Several recent developments suggest there is converging urgency for Congress to act. Five prominent members of the International Committee of Medical Journal Editors have recently described what health care professionals can do to address the threat that firearms present.7 Some US senators recently appealed in a letter to the director of the National Institutes of Health to reinstate funding for the nation’s “gun violence research program,” calling gun violence “underfunded and understudied.” And the New York Times Editorial Board has called the level of gun violence in the United States a “public health crisis.”

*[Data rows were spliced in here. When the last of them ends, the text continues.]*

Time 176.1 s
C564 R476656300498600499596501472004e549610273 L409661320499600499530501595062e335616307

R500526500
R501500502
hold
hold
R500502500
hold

Repealing the Dickey Amendment and moving to appropriate new federal funding for gun violence research would be a substantive stride in the prevention and treatment of gun violence across the nation. However, without such action, federal agencies cannot effectively use their scientific capacities or mount and maintain the population surveillance required to support the necessary research to better understand the causes and potential remedies for this crisis. Until such changes are made, our national gun violence crisis is likely to continue.